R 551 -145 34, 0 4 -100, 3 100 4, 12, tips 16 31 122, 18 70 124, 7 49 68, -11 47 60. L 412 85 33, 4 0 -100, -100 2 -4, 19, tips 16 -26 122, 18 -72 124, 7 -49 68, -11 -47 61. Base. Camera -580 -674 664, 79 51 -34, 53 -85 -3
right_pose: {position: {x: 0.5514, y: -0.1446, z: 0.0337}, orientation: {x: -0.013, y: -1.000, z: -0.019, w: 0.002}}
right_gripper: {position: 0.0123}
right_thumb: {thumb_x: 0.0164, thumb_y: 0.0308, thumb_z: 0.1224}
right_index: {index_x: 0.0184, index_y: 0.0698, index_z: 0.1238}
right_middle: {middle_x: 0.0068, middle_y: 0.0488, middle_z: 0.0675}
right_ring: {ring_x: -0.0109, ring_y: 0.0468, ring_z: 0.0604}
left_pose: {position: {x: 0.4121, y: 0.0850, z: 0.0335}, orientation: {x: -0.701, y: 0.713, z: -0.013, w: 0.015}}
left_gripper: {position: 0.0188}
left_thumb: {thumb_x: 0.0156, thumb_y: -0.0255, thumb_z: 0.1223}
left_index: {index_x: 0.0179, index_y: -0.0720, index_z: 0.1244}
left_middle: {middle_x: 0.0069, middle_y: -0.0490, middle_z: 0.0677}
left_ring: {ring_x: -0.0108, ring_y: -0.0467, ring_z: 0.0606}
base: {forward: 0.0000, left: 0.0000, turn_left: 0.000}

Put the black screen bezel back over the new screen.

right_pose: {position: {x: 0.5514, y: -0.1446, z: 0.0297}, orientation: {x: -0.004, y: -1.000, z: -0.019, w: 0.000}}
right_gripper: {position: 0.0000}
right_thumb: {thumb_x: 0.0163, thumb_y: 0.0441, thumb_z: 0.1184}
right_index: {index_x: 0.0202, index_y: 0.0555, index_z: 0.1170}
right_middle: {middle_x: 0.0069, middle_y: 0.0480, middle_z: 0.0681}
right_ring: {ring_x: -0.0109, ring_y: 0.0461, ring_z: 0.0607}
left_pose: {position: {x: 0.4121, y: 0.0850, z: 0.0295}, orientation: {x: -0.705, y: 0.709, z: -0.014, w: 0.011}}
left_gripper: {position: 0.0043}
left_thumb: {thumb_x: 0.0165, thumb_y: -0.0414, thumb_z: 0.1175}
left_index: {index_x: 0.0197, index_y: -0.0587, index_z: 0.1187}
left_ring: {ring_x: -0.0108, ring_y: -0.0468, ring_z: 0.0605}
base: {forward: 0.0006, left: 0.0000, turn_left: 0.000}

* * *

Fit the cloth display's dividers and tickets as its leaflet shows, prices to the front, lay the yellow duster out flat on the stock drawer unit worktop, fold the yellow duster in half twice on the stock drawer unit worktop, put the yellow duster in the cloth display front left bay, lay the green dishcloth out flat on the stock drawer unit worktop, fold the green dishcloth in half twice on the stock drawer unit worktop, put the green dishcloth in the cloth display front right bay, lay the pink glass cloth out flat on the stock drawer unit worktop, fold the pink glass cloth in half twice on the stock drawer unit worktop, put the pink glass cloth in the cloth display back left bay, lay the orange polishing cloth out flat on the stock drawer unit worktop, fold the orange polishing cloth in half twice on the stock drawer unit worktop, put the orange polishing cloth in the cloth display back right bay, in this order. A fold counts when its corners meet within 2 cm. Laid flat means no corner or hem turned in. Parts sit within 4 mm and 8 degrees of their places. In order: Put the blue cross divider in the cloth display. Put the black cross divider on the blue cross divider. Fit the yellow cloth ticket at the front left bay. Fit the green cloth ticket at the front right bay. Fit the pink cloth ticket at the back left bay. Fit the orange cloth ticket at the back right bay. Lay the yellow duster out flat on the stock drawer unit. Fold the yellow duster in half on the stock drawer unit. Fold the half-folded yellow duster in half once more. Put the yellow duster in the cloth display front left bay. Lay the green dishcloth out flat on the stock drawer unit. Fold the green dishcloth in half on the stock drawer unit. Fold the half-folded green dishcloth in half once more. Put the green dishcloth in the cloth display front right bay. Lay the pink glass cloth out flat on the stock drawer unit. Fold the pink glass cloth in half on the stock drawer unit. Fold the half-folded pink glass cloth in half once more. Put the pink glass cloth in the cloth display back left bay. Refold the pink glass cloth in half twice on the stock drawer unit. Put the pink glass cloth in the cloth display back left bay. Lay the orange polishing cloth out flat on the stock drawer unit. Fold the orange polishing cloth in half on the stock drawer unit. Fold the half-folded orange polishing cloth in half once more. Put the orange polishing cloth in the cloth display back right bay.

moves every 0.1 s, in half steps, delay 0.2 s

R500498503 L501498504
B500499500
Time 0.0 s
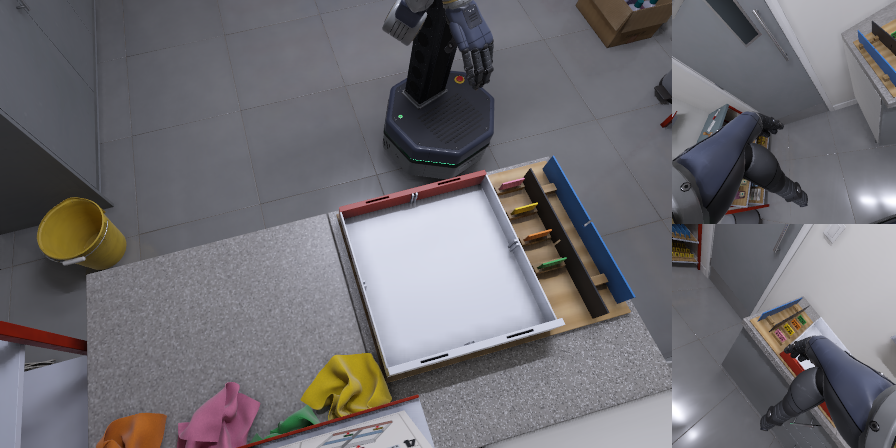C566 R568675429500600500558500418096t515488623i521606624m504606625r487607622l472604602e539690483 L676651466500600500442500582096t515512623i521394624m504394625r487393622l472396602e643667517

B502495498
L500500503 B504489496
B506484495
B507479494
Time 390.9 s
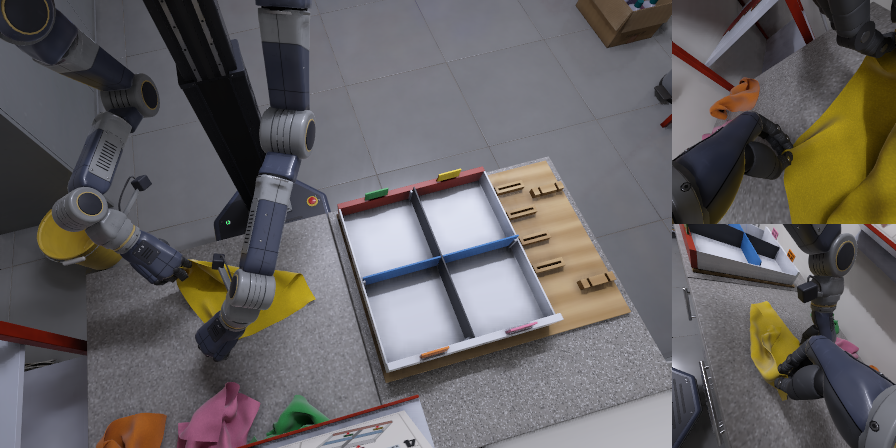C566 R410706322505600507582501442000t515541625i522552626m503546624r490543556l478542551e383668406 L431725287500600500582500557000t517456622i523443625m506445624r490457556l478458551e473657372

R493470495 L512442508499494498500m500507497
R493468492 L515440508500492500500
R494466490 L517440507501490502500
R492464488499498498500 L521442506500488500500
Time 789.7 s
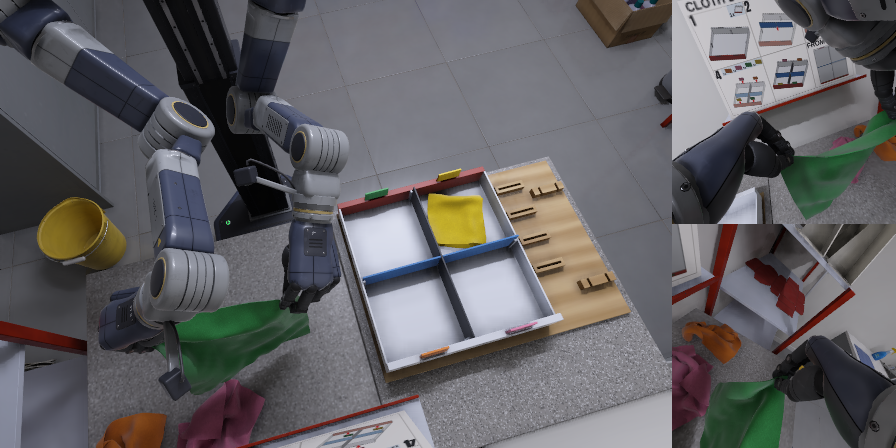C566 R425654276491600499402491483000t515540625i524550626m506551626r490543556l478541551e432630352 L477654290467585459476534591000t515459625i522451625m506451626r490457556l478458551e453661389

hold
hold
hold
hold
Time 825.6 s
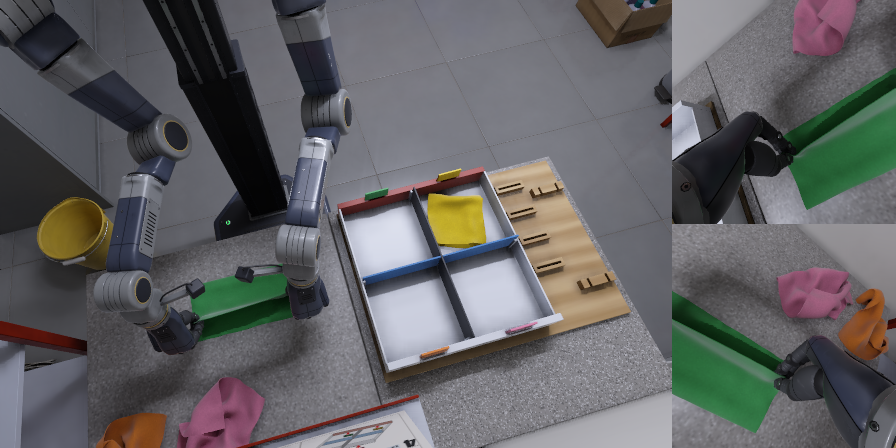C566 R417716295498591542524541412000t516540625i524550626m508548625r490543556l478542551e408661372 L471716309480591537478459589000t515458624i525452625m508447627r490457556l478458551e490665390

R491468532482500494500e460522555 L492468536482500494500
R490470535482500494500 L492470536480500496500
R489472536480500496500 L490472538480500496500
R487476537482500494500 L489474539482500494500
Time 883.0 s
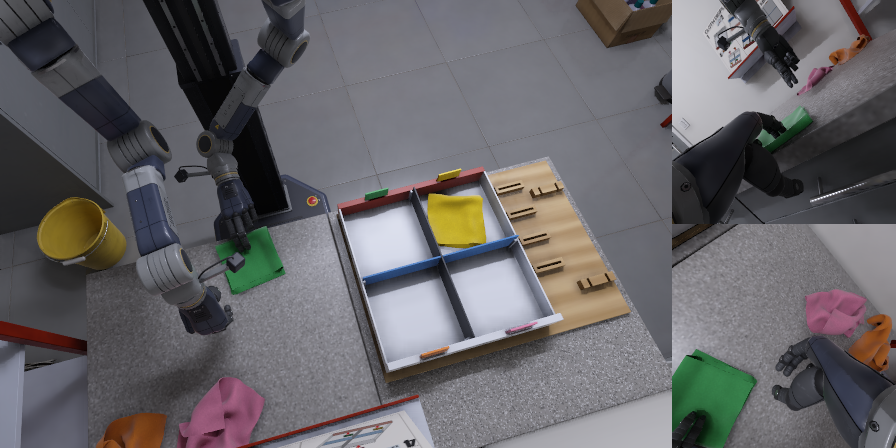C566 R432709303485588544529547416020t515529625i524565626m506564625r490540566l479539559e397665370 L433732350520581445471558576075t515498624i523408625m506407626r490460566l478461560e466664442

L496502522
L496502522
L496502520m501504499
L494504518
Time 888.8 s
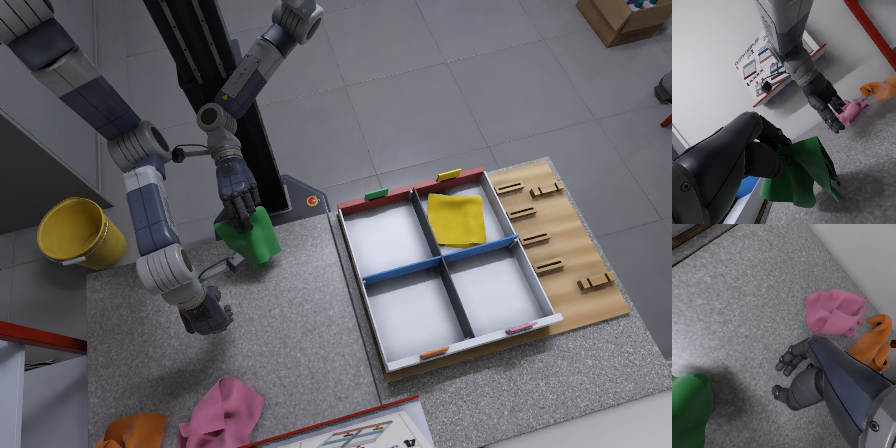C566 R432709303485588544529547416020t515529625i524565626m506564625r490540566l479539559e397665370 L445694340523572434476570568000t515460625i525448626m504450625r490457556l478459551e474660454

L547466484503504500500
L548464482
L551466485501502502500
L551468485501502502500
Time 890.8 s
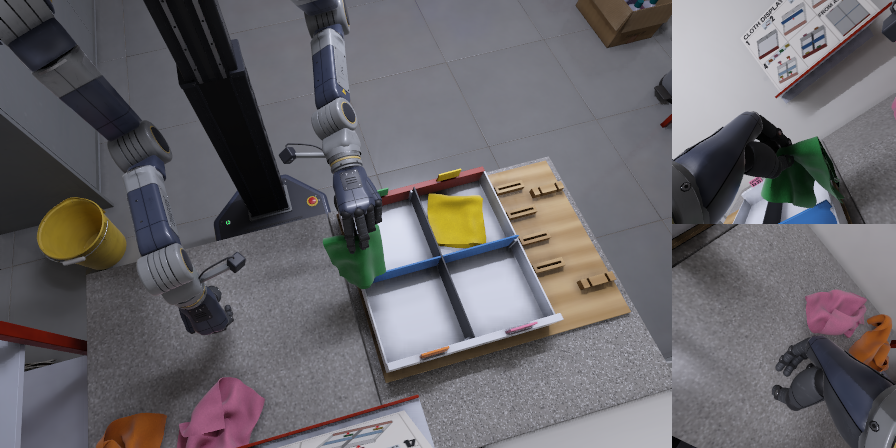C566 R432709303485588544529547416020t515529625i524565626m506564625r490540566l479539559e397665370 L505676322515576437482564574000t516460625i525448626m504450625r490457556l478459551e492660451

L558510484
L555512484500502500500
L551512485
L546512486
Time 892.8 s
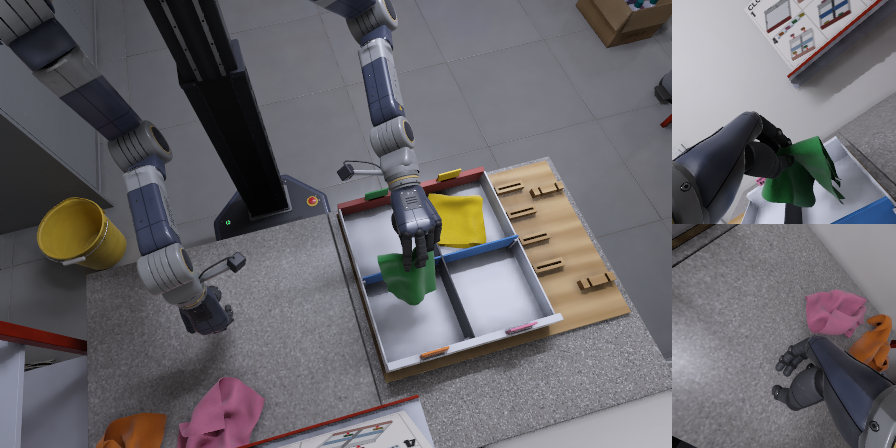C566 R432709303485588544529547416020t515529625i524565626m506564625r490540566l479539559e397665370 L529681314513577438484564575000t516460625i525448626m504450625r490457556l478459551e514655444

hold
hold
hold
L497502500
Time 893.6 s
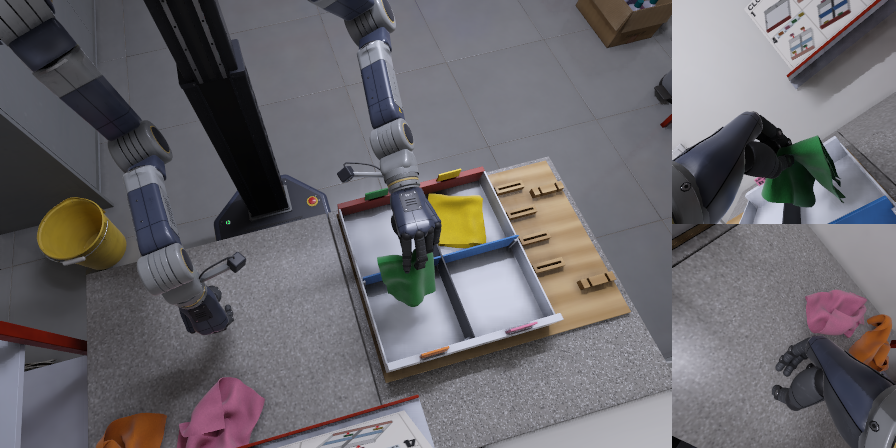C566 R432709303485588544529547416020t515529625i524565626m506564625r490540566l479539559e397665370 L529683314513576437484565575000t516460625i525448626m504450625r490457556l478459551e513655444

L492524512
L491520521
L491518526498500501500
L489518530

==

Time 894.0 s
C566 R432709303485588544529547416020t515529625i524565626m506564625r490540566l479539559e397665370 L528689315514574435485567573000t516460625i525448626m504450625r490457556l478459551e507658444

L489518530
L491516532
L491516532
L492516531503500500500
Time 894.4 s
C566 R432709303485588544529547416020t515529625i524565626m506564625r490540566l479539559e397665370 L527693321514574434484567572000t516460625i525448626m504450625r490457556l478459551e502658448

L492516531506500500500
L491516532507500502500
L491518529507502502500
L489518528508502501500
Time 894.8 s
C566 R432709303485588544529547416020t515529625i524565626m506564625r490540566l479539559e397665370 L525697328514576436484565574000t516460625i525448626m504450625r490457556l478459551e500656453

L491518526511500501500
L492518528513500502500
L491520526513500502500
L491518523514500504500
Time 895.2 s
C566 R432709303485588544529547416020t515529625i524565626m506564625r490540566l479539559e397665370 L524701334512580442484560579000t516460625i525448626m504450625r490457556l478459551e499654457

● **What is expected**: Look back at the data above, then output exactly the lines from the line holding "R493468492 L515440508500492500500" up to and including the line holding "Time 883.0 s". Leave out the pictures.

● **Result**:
R493468492 L515440508500492500500
R494466490 L517440507501490502500
R492464488499498498500 L521442506500488500500
Time 789.7 s
C566 R425654276491600499402491483000t515540625i524550626m506551626r490543556l478541551e432630352 L477654290467585459476534591000t515459625i522451625m506451626r490457556l478458551e453661389

hold
hold
hold
hold
Time 825.6 s
C566 R417716295498591542524541412000t516540625i524550626m508548625r490543556l478542551e408661372 L471716309480591537478459589000t515458624i525452625m508447627r490457556l478458551e490665390

R491468532482500494500e460522555 L492468536482500494500
R490470535482500494500 L492470536480500496500
R489472536480500496500 L490472538480500496500
R487476537482500494500 L489474539482500494500
Time 883.0 s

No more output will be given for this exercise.